Apple Shares Drop To The Lowest Point Since 2024, Due To A Reply Tariff From China

JAKARTA Apple's stock experienced a sharp decline after China imposed a return rate on the import rate policy announced by US President Donald Trump. This decline is the worst since June 2024, amplifying investors' concerns about rising iPhone prices and potential decline in sales in the future.

The trade tension between the United States and China is heating up again after Trump unilaterally set an import rate of 54% for goods from China. This move was then rewarded by Beijing by setting a rate of 34% for imported goods from the United States, including technology products that have been the backbone of US exports.

As a result of this mutual return policy, Apple's share price dropped drastically. If previously, on April 2, 2025, Apple's shares were still trading at 225.19 US dollars per share, then during the day New York time, April 4, the value had fallen to 195.63 US dollars. This is the first time Apple's shares have fallen below 200 US dollars since June 11, 2024.

In a statement on the Truth Social platform, Trump responded to China's reaction by calling Beijing's move "criminal." "China played in the wrong way, they panicked. That's one thing they couldn't do!" Trump, who was playing golf at the time, told reporters before his departure.

"It's like a big operation in a patient. We've never seen anything like this. The market will explode, the stock will soar, and the country will thrive," he added.

However, the views from outside the White House circle are very different. Economists even stated that Trump's tariff calculation formula was very wrong, had no clear basis, and ignored basic principles of international trade. Quoted from CNN, the 54% tariff imposed by the US is calculated by dividing the country's trade deficit against its exports to the US, then divided into two, and added the basic tariff by 10%.

According to Morgan Stanley's internal research records quoted by Apple Insider, the US tech industry will bear a tariff burden of 51 billion US dollars in the short term, with Apple taking about 33 billion US dollars out of that amount. This value does not include the potential additional cost of domestic manufacturing needs that may have to be increased in response to the tariff.

This condition raises new concerns that Apple, which has so far managed to stabilize iPhone prices, especially in the US and Chinese markets, now no longer has room to absorb such a large cost burden. If previously the company was able to keep retail prices the same even though production costs are increasing, now analysts estimate that the iPhone 17 will experience a significant price increase.

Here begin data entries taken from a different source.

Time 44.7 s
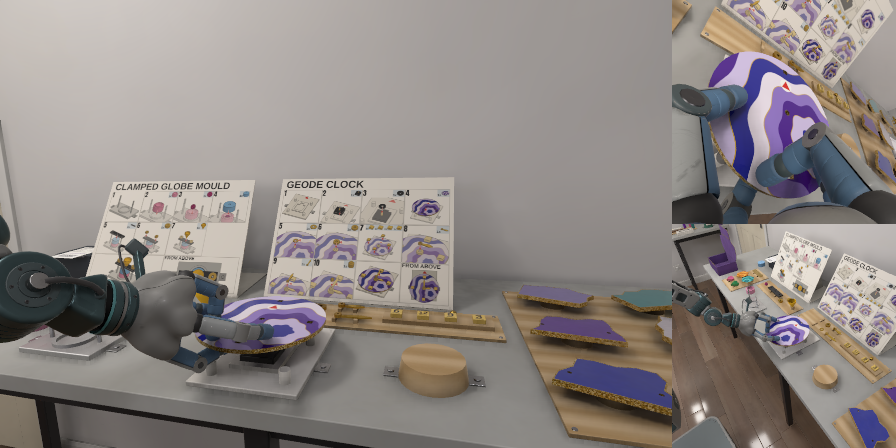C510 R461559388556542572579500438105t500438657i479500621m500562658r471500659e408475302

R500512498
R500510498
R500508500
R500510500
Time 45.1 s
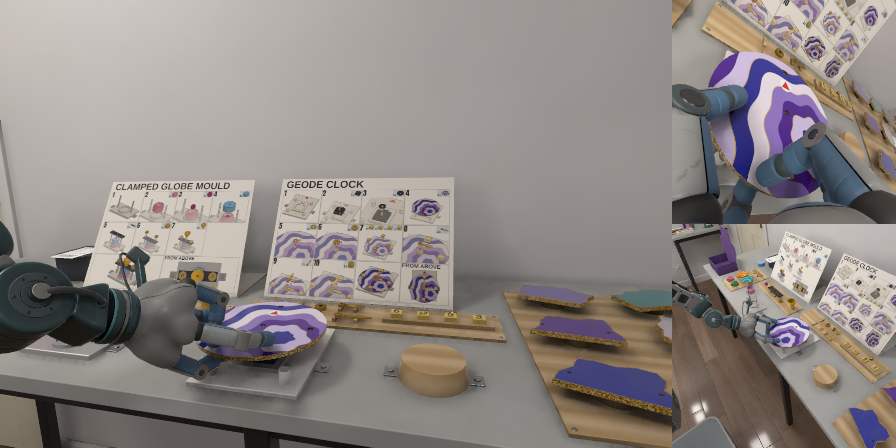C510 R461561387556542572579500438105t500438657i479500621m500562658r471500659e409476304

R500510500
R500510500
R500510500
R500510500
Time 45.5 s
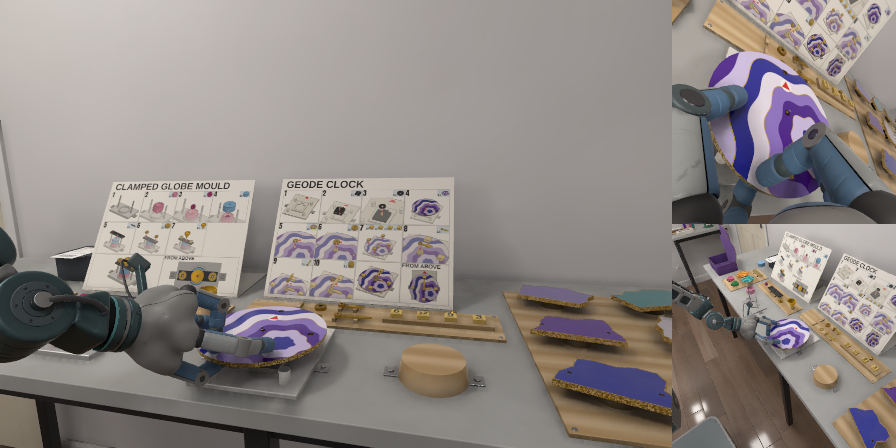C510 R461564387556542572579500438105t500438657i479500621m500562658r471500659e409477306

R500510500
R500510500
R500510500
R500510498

Not only that, Apple's supply chain which is very dependent on various countries also makes it very vulnerable to this policy. Even TSMC's chip factory in Arizona was affected, because it had to import rare metals to produce chips, which are now also subject to high tariffs.

Unlike previous crisis moments, such as when iPhone sales weakened in China in mid-2024 or during the COVID-19 pandemic, analysts have not suggested buying or selling Apple's shares. The highly volatile and complex situation has made big investors choose to wait for further policy directions from Washington and Beijing.

During his first term of office, Trump had given Apple a number of tariff exceptions after CEO Tim Cook took an intensive lobby. But so far, similar efforts have not paid off.

This condition is a major blow to Apple, which for the past two decades has been known as the most crisis-resistant company among tech giants. Now, even Apple seems unable to withstand a trade policy storm determined by international political and diplomatic factors.